“In the 1960s I started going to antique shows and was overwhelmed by the beauty of these tiles,” she says. “Some were from the Aesthetic Movement and others were art deco or art nouveau.” She was partial to the latter.
Stacy, now retired after serving under the leadership of five directors as librarian at the Virginia Museum of Fine Arts, familiarized herself with art nouveau as it gained attention in the 1960s. “I kind of arrived at my appreciation of the style by myself,” she says. But then, in the mid-1970s, Richmond connoisseurs Sydney and Frances Lewis loaned their considerable art nouveau collection for a special exhibition at the museum. “The Lewises really pumped me up,” Stacy says.
“I like the use of line and the flat use of color,” she says. “Many of the forms are naturalistic; they recall the forms of nature. But there is a flamboyance that classical design doesn’t have.”
When Stacy began collecting tiles, they were affordable and available. The least she ever paid was $10 and she wouldn’t go over $25. “Even Barbra Streisand [famous for her collecting] says that you should never pay more for something than you could sell it for.”

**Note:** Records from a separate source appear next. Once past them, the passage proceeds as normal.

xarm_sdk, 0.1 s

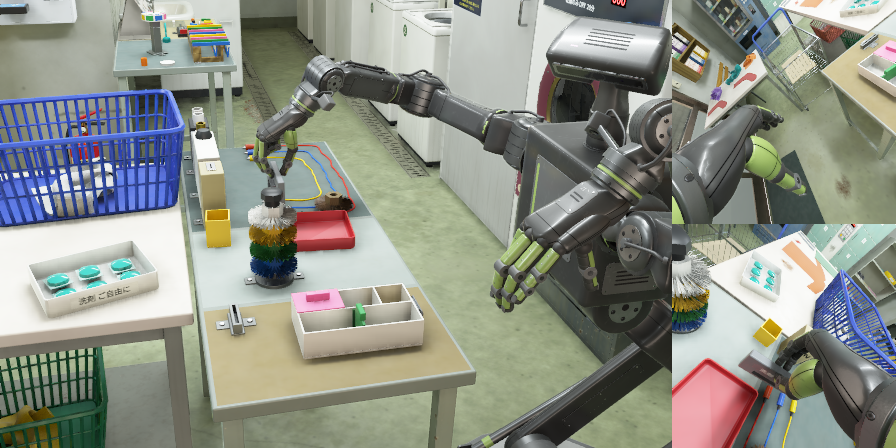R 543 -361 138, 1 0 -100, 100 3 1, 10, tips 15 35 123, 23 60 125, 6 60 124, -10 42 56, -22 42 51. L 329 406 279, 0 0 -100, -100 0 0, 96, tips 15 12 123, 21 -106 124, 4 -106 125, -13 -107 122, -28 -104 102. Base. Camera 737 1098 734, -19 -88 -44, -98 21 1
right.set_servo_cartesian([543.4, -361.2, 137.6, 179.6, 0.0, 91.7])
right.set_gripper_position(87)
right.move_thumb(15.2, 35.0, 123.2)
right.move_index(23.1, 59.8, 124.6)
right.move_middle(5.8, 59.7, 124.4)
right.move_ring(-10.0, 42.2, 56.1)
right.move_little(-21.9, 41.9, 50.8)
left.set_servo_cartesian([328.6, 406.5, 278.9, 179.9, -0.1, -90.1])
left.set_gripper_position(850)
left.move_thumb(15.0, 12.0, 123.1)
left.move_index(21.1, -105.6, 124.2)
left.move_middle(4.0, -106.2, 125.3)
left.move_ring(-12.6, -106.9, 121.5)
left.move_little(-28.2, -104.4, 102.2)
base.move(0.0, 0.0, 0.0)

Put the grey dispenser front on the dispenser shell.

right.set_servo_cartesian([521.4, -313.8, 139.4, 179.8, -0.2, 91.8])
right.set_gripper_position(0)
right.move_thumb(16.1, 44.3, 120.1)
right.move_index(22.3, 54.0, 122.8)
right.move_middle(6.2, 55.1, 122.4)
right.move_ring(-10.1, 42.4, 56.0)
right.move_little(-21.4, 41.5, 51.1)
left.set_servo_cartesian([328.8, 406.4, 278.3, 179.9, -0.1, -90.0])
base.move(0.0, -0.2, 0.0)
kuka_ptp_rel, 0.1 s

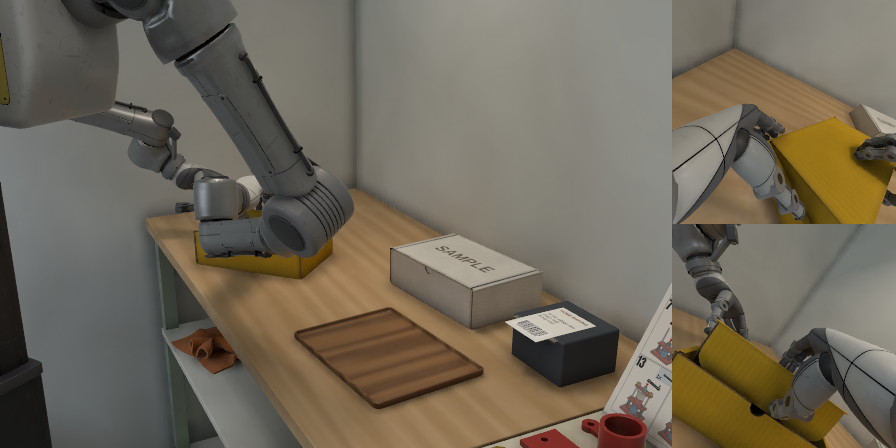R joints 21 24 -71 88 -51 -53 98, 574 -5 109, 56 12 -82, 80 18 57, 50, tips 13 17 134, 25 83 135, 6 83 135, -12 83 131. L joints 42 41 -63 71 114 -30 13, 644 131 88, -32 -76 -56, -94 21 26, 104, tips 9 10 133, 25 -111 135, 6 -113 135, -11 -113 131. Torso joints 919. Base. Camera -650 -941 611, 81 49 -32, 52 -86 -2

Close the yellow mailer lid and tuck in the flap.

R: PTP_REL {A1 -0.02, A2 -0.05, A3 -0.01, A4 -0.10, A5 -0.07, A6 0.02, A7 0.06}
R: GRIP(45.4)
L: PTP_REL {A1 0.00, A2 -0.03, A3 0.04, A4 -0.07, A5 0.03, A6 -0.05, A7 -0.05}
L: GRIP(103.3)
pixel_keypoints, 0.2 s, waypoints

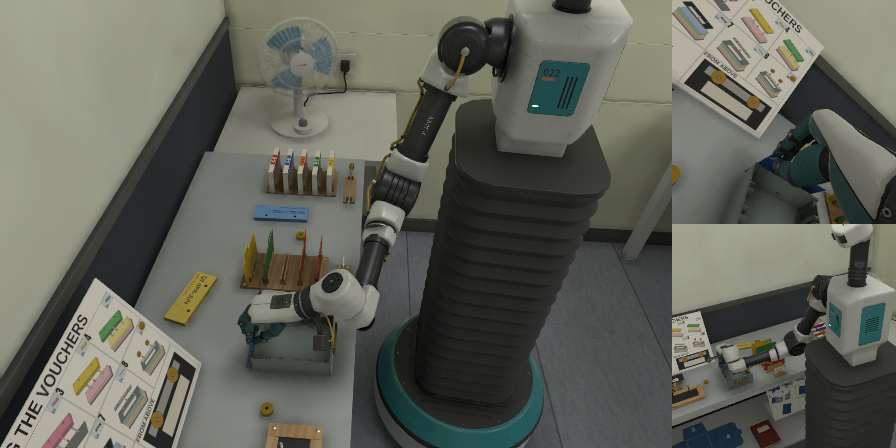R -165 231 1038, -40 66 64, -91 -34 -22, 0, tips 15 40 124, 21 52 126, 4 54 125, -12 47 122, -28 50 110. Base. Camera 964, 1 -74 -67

Now, Stacy marvels that dealers ask much more per tile.
“Two things happened,” she says. “There has been an awakening of design as art — not just in tiles but in other things as well. And when the newly wealthy dot-com people began buying things, that blew prices out of the water.”
Initially, Stacy was reluctant about collecting as a pastime. “My mother thought the idea of collecting things was a spend-thrift hobby,” she says. But when Stacy discovered that her mother quietly collected butter dishes, she was freed from filial guilt.

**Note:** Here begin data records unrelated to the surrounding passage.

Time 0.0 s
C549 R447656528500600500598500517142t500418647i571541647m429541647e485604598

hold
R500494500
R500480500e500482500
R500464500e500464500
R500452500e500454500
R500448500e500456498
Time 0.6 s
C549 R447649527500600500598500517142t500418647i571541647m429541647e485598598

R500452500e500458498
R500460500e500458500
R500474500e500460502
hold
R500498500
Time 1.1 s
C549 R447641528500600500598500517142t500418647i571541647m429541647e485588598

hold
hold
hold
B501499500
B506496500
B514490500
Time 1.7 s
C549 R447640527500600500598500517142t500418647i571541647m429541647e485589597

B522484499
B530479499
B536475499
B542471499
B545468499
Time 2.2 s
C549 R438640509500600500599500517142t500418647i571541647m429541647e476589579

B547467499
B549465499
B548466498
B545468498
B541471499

Although prices are inching upward, Stacy says she loves the thrill of the find at antique shows and has not succumbed to buying antiques on the Internet. “I like seeing the dealers and talking about the pieces,” she says. “You might as well be buying a piece of machinery over e-Bay. There is no mystique, no personal interaction. You can’t handle the piece or bargain to perhaps get a better price.”

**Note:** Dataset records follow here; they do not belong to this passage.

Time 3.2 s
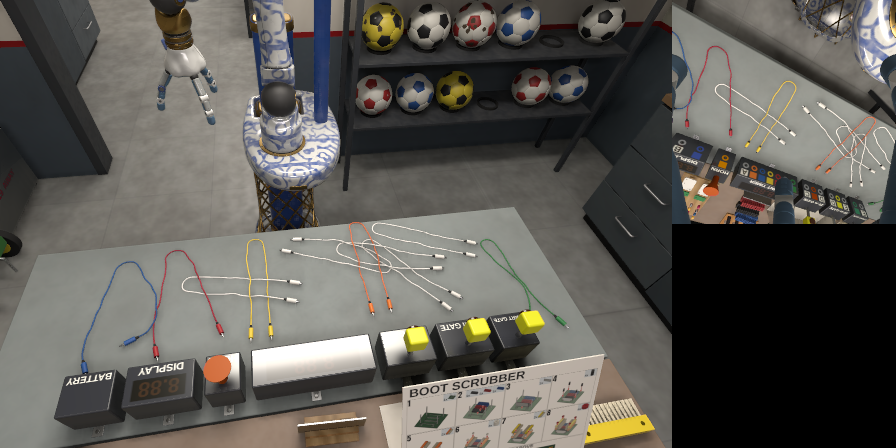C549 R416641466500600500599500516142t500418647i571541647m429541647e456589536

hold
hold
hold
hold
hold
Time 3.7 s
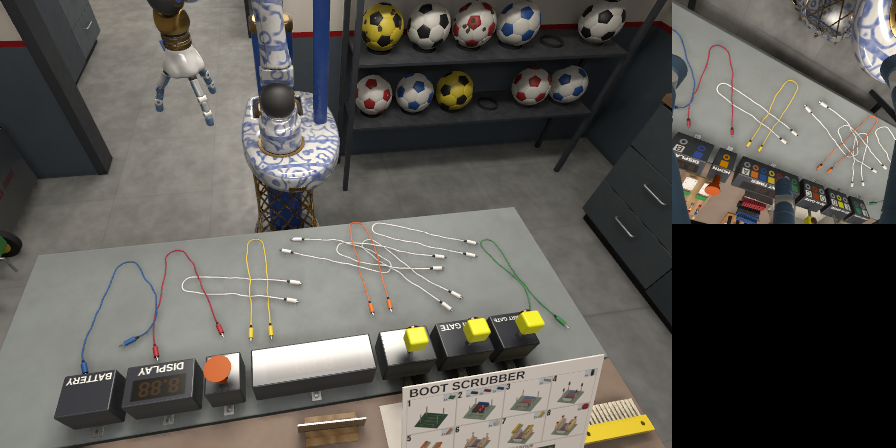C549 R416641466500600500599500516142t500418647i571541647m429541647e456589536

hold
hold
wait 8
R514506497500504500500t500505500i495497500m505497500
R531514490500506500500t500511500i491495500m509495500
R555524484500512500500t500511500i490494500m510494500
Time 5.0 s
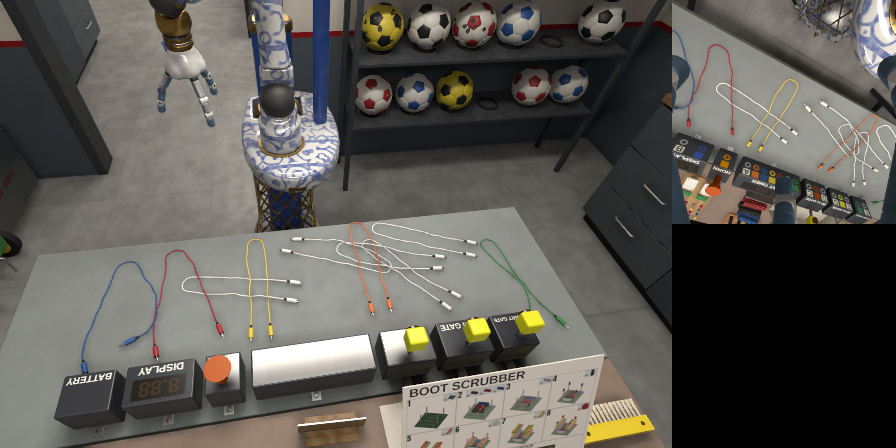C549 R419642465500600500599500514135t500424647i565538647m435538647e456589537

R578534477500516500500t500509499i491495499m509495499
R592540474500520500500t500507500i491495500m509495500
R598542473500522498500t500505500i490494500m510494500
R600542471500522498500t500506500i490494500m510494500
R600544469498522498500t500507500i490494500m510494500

With 85 tiles, Stacy says her collecting has slowed. “I can’t find things that are that much different from what I already have.”
She now gives considerable attention to her displays. Some tile collectors frame the objects and others install them in bathrooms and kitchens. Stacy simply sets her pieces tabletop alongside other objects or places them on a high, shallow shelf she installed along four walls in her dining room. Where others might have put a decorative wallpaper frieze, there are now glazed textures, bold and somber colors and dynamic patterns. “That room was a stepchild so I thought, why can’t I put them in there?”
Stacy glances up admiringly at her tiles and then pauses, saying, “I suppose if there is ever an earthquake they might all come down.”